Pour « réduire les incitations à la surconsommation », les citoyens suggèrent de réguler la publicité et d'interdire celle des produits les plus émetteurs de gaz à effet de serre. Pour évaluer l'impact de ces produits sur l'environnement, la Convention est en train de mettre au point un « CO2-score ». Ils voudraient aussi interdire les panneaux publicitaires dans les espaces publics extérieurs.
Ils posent en outre la question de la sobriété numérique et de la 5G, en soulignant que « le passage de la 4G vers la 5G générerait plus de 30 % de consommation d'énergie carbonée en plus, sans réelle utilité (pas de plus-value pour notre bien-être) ». La Convention met par ailleurs l'accent sur « l'enseignement de la réflexion critique », et conseille de mettre en place une heure d'éducation à l'environnement par semaine, de l'école élémentaire au lycée.

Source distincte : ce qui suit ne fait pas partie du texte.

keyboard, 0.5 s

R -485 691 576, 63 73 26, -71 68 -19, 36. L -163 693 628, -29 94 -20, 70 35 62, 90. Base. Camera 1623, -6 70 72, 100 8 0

Pour une consommation durable, il faut développer les circuits courts, disent les citoyens, qui veulent aller plus loin que la loi EGalim (Agriculture et Alimentation de 2018). Ils souhaitent aussi que le système agricole français soit basé d'ici à 2030 sur les pratiques agroécologiques. Ils proposent notamment d'atteindre un objectif de 50 % des terres en agroécologie en 2040, la réduction puis l'interdiction de l'usage des pesticides. Ces changements n'iront pas, estiment-ils, sans une renégociation de l'accord commercial entre l'Europe et le Canada (CETA), une réforme de la politique commerciale européenne comme de l'OMC.